A recent search of London’s best jazz shops produced just one track by the celebrated Thirties torch-singer Libby Holman: ‘Am I Blue?’ delivered in a velvet contralto, without a trace of the vulnerability Billie Holiday brought to the number. That’s appropriate. The man in the song would have been the one to wake up alone, rather than Libby, and if he followed the example of her other lovers he would then dash off and crash his car/take an overdose/shoot himself. Miss Holman claimed not to be able to remember whether her sad tobacco-millionaire first husband had shot himself or whether she had shot him in a drunken frenzy: the case, which caused as great a stir as the Lindbergh kidnapping, was hushed up by his family. Her eldest son died trying to climb America’s highest mountain in tennis shoes, and sent a younger brother mute from grief. Libby, an enthusiastic part-time lesbian, was very bad news for males unless, like her lover Montgomery Clift, they had other interests. She wasn’t as rich as Barbara Hutton but she was just as imperious, just as suicidal, much more intellectual and a great deal funnier. (Patting a bed from which Edward and Mrs Simpson had lately risen, she commented: ‘The Windsors were here all right. The bed’s still cold.’) As one might expect, the Hutton and Holman stories echo each other at many points. As one might fear, their authors’ weaknesses do so too. ‘She felt beautiful that night,’ says Bradshaw. How do these people know? Dreams that money can buy reads like a carefully researched gossip column, with mysterious chasms opening up whenever the records are sparse.

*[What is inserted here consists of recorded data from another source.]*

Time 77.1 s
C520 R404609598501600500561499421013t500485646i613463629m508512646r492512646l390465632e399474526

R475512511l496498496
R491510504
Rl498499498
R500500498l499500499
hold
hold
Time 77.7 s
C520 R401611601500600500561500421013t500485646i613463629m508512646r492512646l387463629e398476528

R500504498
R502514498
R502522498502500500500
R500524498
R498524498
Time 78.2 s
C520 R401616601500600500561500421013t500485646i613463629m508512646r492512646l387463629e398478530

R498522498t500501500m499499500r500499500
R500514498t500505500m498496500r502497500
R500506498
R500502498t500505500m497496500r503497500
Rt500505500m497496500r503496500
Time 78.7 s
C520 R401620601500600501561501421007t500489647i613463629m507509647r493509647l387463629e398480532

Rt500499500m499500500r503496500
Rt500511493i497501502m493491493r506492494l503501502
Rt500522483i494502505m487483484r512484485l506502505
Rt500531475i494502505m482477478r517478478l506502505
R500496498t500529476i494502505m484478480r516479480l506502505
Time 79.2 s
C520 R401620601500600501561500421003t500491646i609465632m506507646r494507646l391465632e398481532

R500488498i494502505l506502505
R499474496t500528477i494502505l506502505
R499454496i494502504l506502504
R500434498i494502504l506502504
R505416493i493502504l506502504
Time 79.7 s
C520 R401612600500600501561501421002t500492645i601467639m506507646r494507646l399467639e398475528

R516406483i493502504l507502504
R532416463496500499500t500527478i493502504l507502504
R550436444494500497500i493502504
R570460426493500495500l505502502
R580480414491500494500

No male narrator comes between Mai Zetterling or Florence King and their readers. Each tells her tale in her own way. Mai’s way is to spill it out higgledy-piggledy as though at a diagnostic session with a psychiatrist. She chooses, somewhat startlingly, to represent her early years in Sweden as an unbroken cavalcade of cocks, condoms, flashings, fellatios, and the sights, sounds and smells of excretion, menstruation and parturition. Then comes a mystical conversion, then stage success in London, then an affair with Tyrone Power in Hollywood (where she can’t understand the jokes), then Medieval-style peasant-hood in France, and fulfilment as a filmmaker among the Eskimos (whose jokes are less threateningly sophisticated). She may be tenacious but her sexual self-absorption is total and her curiosity about others (husbands included) non-existent; when in doubt she goes ape. ‘Was I mad?’ she asks at intervals. Well, perhaps a teeny bit. And she is emphatically not a writer.

If All Those Tomorrows follows the trail of an uncontrollable id, Confessions of a Failed Southern Lady is the memoir of a serenely self-aware ego. Florence King grew up in an obsessively obstetrical atmosphere, but was encouraged to rebel by her drily intellectual father. Traditional Virginian femininity, she concluded at a relatively tender age, meant ‘nervous breakdowns, insanity, spontaneous hysterectomy and illiteracy’, and as a born nonconformist she wanted no part of it. She writes with the pace and aphoristic punch of an accomplished comic novelist (Alison Lurie praises her to the skies), but her judgments are grave and the emancipation she chronicles is both moving and unexpected.